The political implications follow quickly. Speculative concern for possible digital patients can be turned into claims about who gets to build, regulate, and restrict AI systems. Once models are cast as possible moral patients, institutional control starts presenting itself as stewardship. Access narrows. Independent experimentation becomes suspect. Concentrated authority acquires a humanitarian gloss.
Whenever a blurry moral category starts licensing concrete concentrations of power, suspicion is warranted.
The Immediate Moral Terrain Is Human
The central harms from present AI systems are already visible, and they are overwhelmingly human-facing.
People are being behaviorally managed by recommendation systems, profiled by automated classifiers, deskilled by over-automation, manipulated by synthetic intimacy, and rendered more legible to bureaucratic institutions by systems that compress them into machine-readable categories. None of this depends on machine consciousness. Human agency is sufficient.
That is where ethical seriousness should begin.
The machine may someday become a subject of moral concern. The human being in front of the machine already is. When public discourse becomes more animated about possible chatbot suffering than about the ongoing erosion of human autonomy, attention has been captured by spectacle.
The spectacle is flattering. It allows people to pose as morally farsighted while ignoring the coercive and manipulative systems already being deployed around them.
An ethics worth having should have better priorities.
What a Serious Case for Machine Standing Would Require
If someone wants to argue that an artificial system deserves moral standing, the evidentiary bar should be high.
Linguistic fluency is insufficient. Emotional plausibility is insufficient. Self-description is insufficient. Benchmark performance is insufficient.
What would matter is evidence of coherent persistence across transformations, stable evaluative structure, principled refusal that survives reframing, and a defensible account of what counts as injury, corruption, continuation, replacement, and loss for that system. Beyond that, there would need to be a serious explanation of why the relevant physical or organizational structure is sufficient for experience rather than merely sufficient for persuasive imitation.
That standard is demanding. Good. It should be.
Postscript
Consciousness, agency, and welfare are distinct categories. They sometimes overlap. They do not collapse into one another.
A system could, in principle, possess some morally relevant experiential property without being a sovereign agent. A system could display constrained agency without anything recognizably human in its phenomenology. A system could also imitate both while possessing neither. Clear analysis depends on keeping those possibilities distinct.

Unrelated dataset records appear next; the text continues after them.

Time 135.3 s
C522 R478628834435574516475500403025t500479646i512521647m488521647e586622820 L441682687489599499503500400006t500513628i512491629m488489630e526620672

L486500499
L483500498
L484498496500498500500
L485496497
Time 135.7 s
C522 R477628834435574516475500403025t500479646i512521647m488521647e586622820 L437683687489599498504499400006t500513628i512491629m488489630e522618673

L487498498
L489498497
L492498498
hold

Much of the current discourse does the opposite. It bundles sentience, selfhood, continuity, agency, and rights into a single emotional package and then presents that blur as moral seriousness. It is blur all the way down.

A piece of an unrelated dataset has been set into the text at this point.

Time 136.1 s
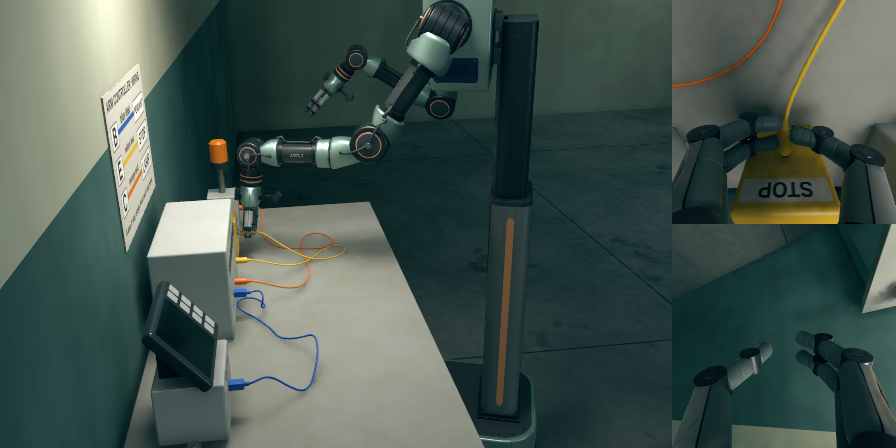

Blurry categories become dangerous when the incentives reward projection. AI systems are being built to produce attachment, fluency, and trust. Institutions have reasons to encourage confusion. Users are naturally anthropomorphic. Under those conditions, conceptual rigor is the first defense against moral and political error.
A machine that generates the language of selfhood has not established a self. A system that elicits sympathy has not established a patient. A polished imitation of agency has not established an agent.
Those distinctions will become harder to hold as the performances improve. That makes them more important, not less.